11
votes

In Python when I render a unicode character, e.g. a Chinese character, with a selected font, sometimes the font is incomplete regarding the common unicode characters, and can't render the unicode character in question. In those cases, if I call the "print" function, the output usually just look like a square box, regardless what the underlying unicode character should look like.

Of course, once I print the unicode character, I can look at the output and then determine that the chosen font misses the particular unicode character. But is there a way to tell before I print, automatically, without having to resort to my own human eyes to determine if a character is included in the font?
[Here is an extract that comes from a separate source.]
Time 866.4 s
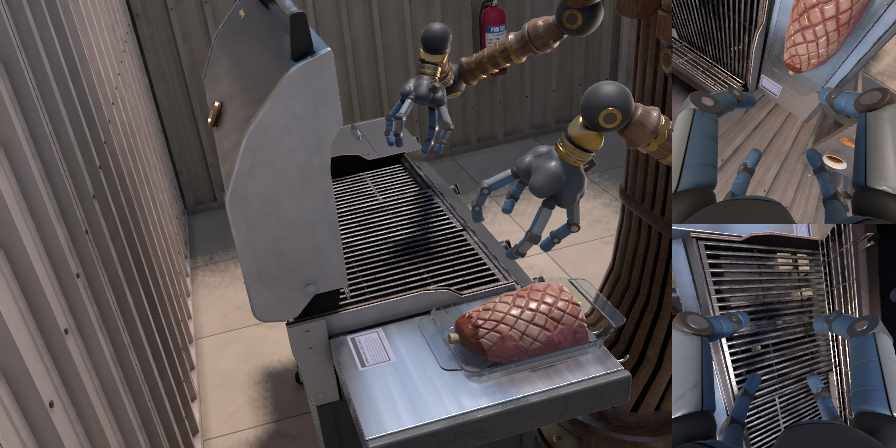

I'd also clarify that I know of fonts that are more complete than others. My question is NOT which font I can use so that if I call "print" I'd generally have a reasonable output. Please also ignore the question of how I print the character or if I actually want to print a character. My question is simply, for any given font, how do I tell if a unicode character is missing from the font, without using any manual process relying on human judgement of the output.

1
OS probably makes a difference, which one are you using?Mark Ransom
How do you know what font is even being used when calling print? Text on stdout could be going to a terminal, a file, some other application... In short, this question is not answerable without more constraints.gz.
I think you are both missing my point. Regardless whether or how I print the character, I just want to know if a character is included in a font.MichM
You ask about rendering, but reject rendering, so isn't your question actually just "How to test font data for undefined characters in Python?". Which font data?handle
@gz. "Which font is used by console" or "determine if print is going to console" would be two additional questions that could be (or perhaps have been) asked. I think this question as worded stands well on its own, if only the detail of which OS would be included. If you're leaving an answer, perhaps those other considerations could be addressed to make the answer more complete.Mark Ransom

1 Answers

14
votes

See https://unix.stackexchange.com/questions/247108/how-to-find-out-which-unicode-codepoints-are-defined-in-a-ttf-file

In short, one can install the fonttools package, supply it with the path to any .ttf font file of interest, and check if the long form of the unicode character of interest is included in the font file's unicode map table.

from fontTools.ttLib import TTFont
font = TTFont(fontpath)   # specify the path to the font in question


def char_in_font(unicode_char, font):
    for cmap in font['cmap'].tables:
        if cmap.isUnicode():
            if ord(unicode_char) in cmap.cmap:
                return True
    return False

Then just call the char_in_font function to check if the unicode character is included in the font.